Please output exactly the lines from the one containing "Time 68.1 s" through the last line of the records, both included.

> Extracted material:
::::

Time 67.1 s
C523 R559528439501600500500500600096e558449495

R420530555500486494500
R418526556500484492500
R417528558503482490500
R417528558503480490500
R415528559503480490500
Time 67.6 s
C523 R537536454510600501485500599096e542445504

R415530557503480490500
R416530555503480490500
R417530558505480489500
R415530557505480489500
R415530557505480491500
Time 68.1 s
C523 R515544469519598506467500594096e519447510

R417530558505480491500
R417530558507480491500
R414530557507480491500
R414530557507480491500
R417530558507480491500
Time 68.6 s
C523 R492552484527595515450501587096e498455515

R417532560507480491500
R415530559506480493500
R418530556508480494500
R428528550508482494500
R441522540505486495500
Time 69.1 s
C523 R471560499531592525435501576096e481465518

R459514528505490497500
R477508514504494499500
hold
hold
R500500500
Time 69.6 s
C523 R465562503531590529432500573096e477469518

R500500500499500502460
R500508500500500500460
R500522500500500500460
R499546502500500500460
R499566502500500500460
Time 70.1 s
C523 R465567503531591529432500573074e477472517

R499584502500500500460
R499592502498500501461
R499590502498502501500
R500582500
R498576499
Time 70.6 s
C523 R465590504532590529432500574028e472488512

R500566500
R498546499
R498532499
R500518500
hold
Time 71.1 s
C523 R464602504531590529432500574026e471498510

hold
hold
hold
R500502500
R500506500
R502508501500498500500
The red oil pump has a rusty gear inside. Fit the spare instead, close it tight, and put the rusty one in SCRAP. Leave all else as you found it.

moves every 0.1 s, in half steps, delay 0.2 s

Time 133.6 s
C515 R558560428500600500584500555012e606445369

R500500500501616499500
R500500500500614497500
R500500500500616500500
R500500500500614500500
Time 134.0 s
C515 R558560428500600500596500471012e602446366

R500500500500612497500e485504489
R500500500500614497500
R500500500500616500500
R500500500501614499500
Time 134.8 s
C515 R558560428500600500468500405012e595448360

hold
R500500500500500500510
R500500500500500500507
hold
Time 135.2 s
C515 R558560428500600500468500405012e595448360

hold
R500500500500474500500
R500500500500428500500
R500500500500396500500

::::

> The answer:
Time 68.1 s
C523 R515544469519598506467500594096e519447510

R417530558505480491500
R417530558507480491500
R414530557507480491500
R414530557507480491500
R417530558507480491500
Time 68.6 s
C523 R492552484527595515450501587096e498455515

R417532560507480491500
R415530559506480493500
R418530556508480494500
R428528550508482494500
R441522540505486495500
Time 69.1 s
C523 R471560499531592525435501576096e481465518

R459514528505490497500
R477508514504494499500
hold
hold
R500500500
Time 69.6 s
C523 R465562503531590529432500573096e477469518

R500500500499500502460
R500508500500500500460
R500522500500500500460
R499546502500500500460
R499566502500500500460
Time 70.1 s
C523 R465567503531591529432500573074e477472517

R499584502500500500460
R499592502498500501461
R499590502498502501500
R500582500
R498576499
Time 70.6 s
C523 R465590504532590529432500574028e472488512

R500566500
R498546499
R498532499
R500518500
hold
Time 71.1 s
C523 R464602504531590529432500574026e471498510

hold
hold
hold
R500502500
R500506500
R502508501500498500500
The red oil pump has a rusty gear inside. Fit the spare instead, close it tight, and put the rusty one in SCRAP. Leave all else as you found it.

moves every 0.1 s, in half steps, delay 0.2 s

Time 133.6 s
C515 R558560428500600500584500555012e606445369

R500500500501616499500
R500500500500614497500
R500500500500616500500
R500500500500614500500
Time 134.0 s
C515 R558560428500600500596500471012e602446366

R500500500500612497500e485504489
R500500500500614497500
R500500500500616500500
R500500500501614499500
Time 134.8 s
C515 R558560428500600500468500405012e595448360

hold
R500500500500500500510
R500500500500500500507
hold
Time 135.2 s
C515 R558560428500600500468500405012e595448360

hold
R500500500500474500500
R500500500500428500500
R500500500500396500500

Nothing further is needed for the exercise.